Support groups for people with addiction, cancer and more are adapting during the coronavirus outbreak

Most are moving meetings online or over the phone.
4 min. read
Denver Health on Bannock in Lincoln Park. (Kevin J. Beaty/Denverite)

When a new program for Denver Health staff launched in January, it was intended to provide support for doctors and nurses who had undergone stressful events like losing a patient.

Denver Health music psychotherapist Maria Schimpf said Resilience in Stressful Events, or RISE, was developed by Johns Hopkins Medicine and Maryland Patient Safety Center and included in-person group support sessions and one-on-one meetings. Schimpf helped bring the program to Denver Health and now runs it.

She said RISE is now helping doctors, nurses, volunteers and other staff cope primarily with one stressful event: the coronavirus outbreak.

“We had no idea what was waiting for us,” she said.

Denver Health has shifted its RISE group meetings for groups and individuals to pre-scheduled virtual meetings. Twenty-seven new peer responders were recently added to lead the group and individual sessions. 

“So in many cases, this is no longer one department struggling with the death of patient … but is instead people who are struggling with how they’re personally and professionally impacted by COVID-19,” Schimpf said.

This week, Denver Health converted a therapeutic children’s playroom, which can’t be used at the moment since groups of people are being discouraged, into a staff support space. The playspace was donated by country musician Garth Brooks and opened on Monday.

The coronavirus outbreak is not the first time Alcoholic Anonymous members have been forced to meet remotely.

At least, that’s according to Abby — who, in the tradition of AA’s anonymity, asked us to only use her first name. She works out of the offices for the Denver Area Central Committee of Alcoholics Anonymous.

Workers don scrubs as people line up in cars for testing at the Colorado Department of Health and Environment's COVID-19 testing station in Lowry. March 11, 2020. (Kevin J. Beaty/Denverite)

Over email, Abby quoted AA’s literature about how the organization perseveres: “Modem-to-modem or face to face, A.A.’s speak the language of the heart in all its power and simplicity.”

The Denver AA’s central office on Zuni Street is closed through April 11 due to the outbreak. But it hasn’t stopped members from meeting online and over the phone. Abby said online meetings are drawing anywhere between 6 and 150 people.

More than 200 local AA meetings have moved to “virtual” meetings on phone, email, text or video conferencing, Abby said.

“Today there is a website dedicated to listing online and telephone AA meetings,” Abby said in the email. “So all these folks who came before us have helped pave the way for what many of us are experiencing today.”

Abby said in its 85-year history, AA has been able to help people achieve sobriety and stay connected through a variety of ways, from in-person meetings to phone calls. Abby said in 1944, the group’s journal, AA Grapevine, helped connect people in the armed services living in remote communities. The organization held its first online meeting around 1986.

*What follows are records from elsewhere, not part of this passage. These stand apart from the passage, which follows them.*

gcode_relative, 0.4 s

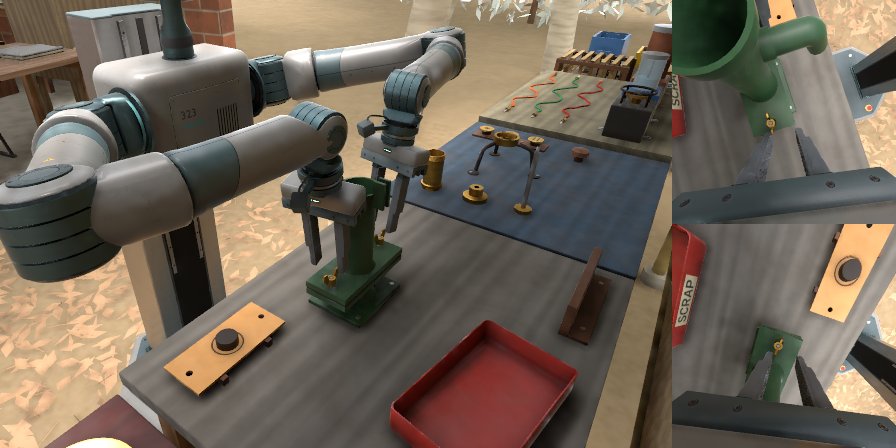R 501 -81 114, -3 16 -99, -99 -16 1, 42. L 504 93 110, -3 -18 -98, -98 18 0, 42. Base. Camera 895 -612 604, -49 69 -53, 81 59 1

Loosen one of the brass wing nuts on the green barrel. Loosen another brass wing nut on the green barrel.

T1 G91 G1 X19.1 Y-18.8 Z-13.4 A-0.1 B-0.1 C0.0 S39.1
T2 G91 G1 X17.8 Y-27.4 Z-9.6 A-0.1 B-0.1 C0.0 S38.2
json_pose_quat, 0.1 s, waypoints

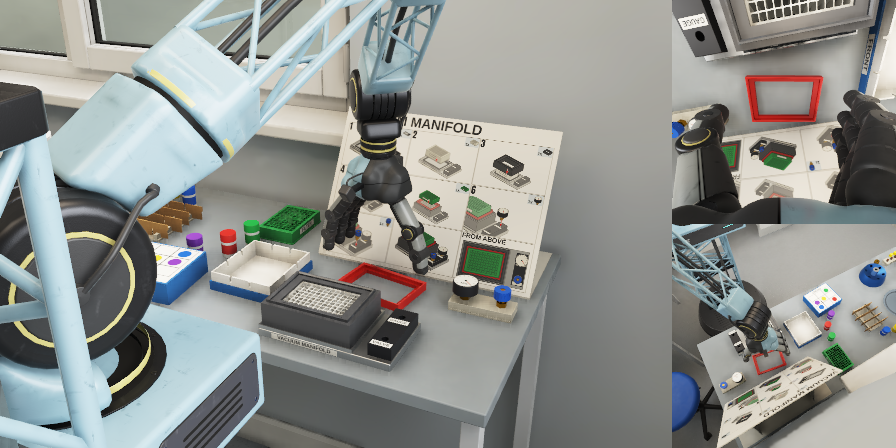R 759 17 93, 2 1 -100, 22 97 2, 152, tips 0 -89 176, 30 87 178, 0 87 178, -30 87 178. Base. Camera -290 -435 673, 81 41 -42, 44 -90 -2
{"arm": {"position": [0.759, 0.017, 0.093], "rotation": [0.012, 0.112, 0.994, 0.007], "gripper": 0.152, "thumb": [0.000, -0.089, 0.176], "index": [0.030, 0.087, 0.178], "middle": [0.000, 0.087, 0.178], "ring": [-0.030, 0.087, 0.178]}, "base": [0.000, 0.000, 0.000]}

Marcia Donziger is the vice president of digital strategy and business development for the Cancer Support Community, a nonprofit providing free support services for cancer patients and their families. Donziger is based in Denver, where the organization has its digital hub.

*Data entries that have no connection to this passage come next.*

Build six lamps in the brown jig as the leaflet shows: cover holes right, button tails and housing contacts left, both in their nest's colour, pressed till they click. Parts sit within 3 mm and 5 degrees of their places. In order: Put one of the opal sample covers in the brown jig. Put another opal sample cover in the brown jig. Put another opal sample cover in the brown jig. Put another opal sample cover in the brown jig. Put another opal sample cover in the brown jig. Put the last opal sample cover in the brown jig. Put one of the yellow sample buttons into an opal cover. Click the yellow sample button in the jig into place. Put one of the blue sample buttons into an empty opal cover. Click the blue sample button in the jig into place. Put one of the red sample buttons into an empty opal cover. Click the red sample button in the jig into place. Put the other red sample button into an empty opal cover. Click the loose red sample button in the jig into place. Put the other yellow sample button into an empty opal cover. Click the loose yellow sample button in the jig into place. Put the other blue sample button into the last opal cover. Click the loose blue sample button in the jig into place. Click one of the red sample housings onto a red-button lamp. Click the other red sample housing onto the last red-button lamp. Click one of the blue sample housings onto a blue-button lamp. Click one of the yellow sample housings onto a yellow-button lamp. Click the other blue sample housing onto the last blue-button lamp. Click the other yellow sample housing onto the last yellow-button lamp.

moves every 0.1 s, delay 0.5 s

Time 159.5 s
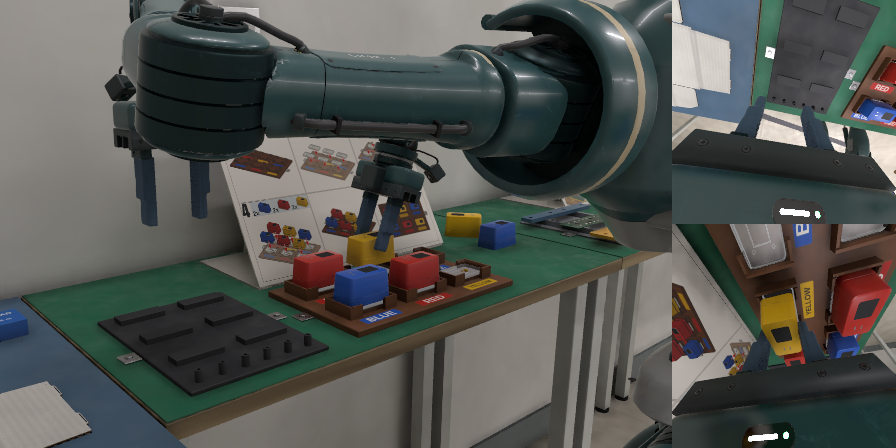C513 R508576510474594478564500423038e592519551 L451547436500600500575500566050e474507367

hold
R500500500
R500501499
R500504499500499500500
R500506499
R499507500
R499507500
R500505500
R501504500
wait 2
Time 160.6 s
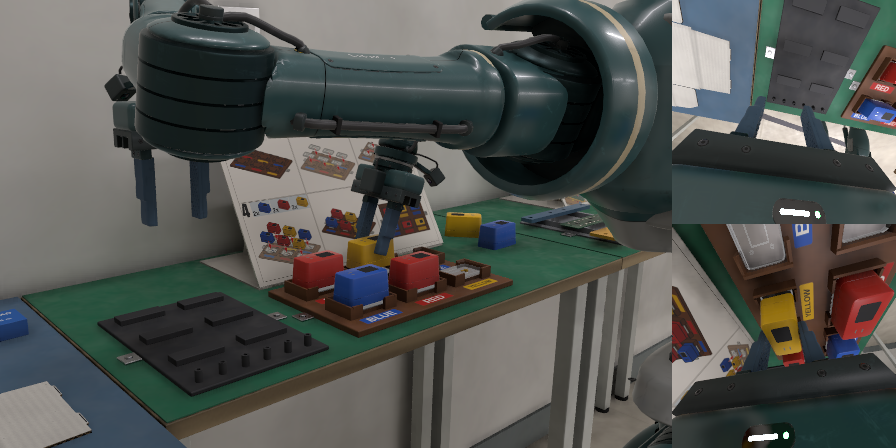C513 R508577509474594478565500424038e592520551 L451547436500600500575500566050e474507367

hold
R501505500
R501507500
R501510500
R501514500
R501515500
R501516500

Donziger said most of of CSC’s cancer support groups in Colorado have always met online or over the phone, so it hasn’t had to change much because of the coronavirus. But far more people have utilized its services lately. Donziger says the organization’s website has seen 150 percent more visitors. People can connect through discussion boards for things like health and nutrition, grief and loss, parenting with cancer and coping with side effects from treatment.

Donziger said she recently learned about a woman who posted about her husband dying in January and the trouble she was facing grieving amid the outbreak. That person ended up being contacted by another person who lost their partner the same day to cancer.

“They connected on this (online) board, which has been a really special, kind of coincidental connection, because what are the odds that you lost your spouses on the exact same day?” Donziger said.

A converted therapeutic children's playroom at Denver Health. Photo courtesy of Denver Health.

CSC has also recently been offering Zoom meetings, making programs more accessible, especially in rural areas and for people without access to transportation.

“I think because there is a platform like Zoom, which is HIPPA-compliant, that we’re going to be able to offer almost every service online,” Donziger said. “I think it’s a positive for us because sometimes when you have cancer and you need to access that support group, you feel too sick … but it’s so easy to access.”